Sunday, February 24, 2008

sleeping through the first tri

10 1/2 weeks

If you're wondering where I've been and why I haven't been writing, well here's your answer. In bed. I've been sleeping about 10-12 hours at night and taking a 2+ hour nap every afternoon. And I'm still exhausted!!!! And not just a little tired. I am the all-nighter-I-haven't-slept-in-weeks kind of exhausted. Thank goodness for school vacation this week. It's been my heaven. But tomorrow is back to work for me, and I must say I am dreading it.

But as my husband puts it, it's one day closer to meeting our baby. Or at least one day closer to our next milestone. We have our 12-week ultra-sound scheduled for March 7 and I am counting the days.

That's it for now. I love sleeping. Good-night.

Wednesday, February 20, 2008

baby dream

My dream last night is vivid and clear. I have just had a baby. And it's a girl! She has straight golden brown hair and Irish coloring just like her father. She does not look like a newborn, though. She is older and bigger.
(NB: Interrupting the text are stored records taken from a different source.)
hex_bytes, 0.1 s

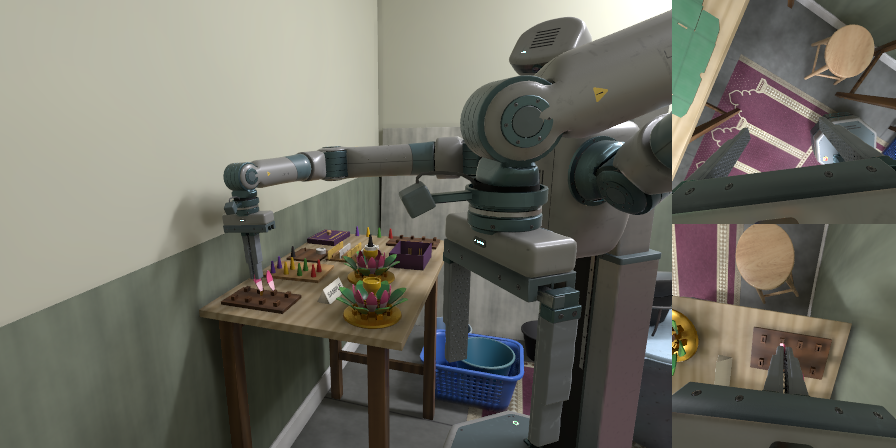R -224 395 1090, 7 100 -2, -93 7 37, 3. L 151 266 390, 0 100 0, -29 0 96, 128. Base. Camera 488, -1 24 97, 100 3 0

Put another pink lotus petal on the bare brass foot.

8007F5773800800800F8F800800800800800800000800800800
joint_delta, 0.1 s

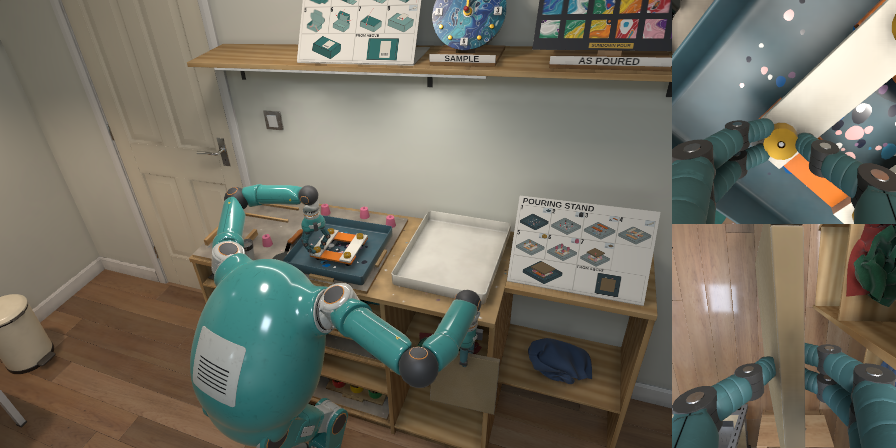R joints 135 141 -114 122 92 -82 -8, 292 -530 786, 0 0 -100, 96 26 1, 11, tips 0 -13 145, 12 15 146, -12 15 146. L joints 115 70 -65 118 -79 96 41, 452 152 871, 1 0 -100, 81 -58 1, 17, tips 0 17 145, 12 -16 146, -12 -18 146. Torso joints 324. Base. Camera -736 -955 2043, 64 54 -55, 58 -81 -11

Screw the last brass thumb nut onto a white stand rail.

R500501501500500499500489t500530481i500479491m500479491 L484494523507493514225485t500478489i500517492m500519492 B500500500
She is heavy and it takes effort to lift her. But she is beautiful and happy and I love her.

I have no diapers and no clothes for her, though. So she spends the night with my friends who just had a baby of their own. We live in some sort of dorm and they are just down the hall. I head over in the morning to change her diaper and the two babies have already been changed by my friend's husband and are playing together.

I bring my daughter back home and invite my mother and mother-in-law over to meet her. She comes down the hall waving to her grandmothers! I head to Target to buy diapers and clothes and am overwhelmed by the number of diaper choices. I am standing in the aisle trying to understand why I can't remember her birth and whether or not I breast-fed immediately after.

I wake up to and roll over to face my husband and say, "honey, we're having a girl!!!!"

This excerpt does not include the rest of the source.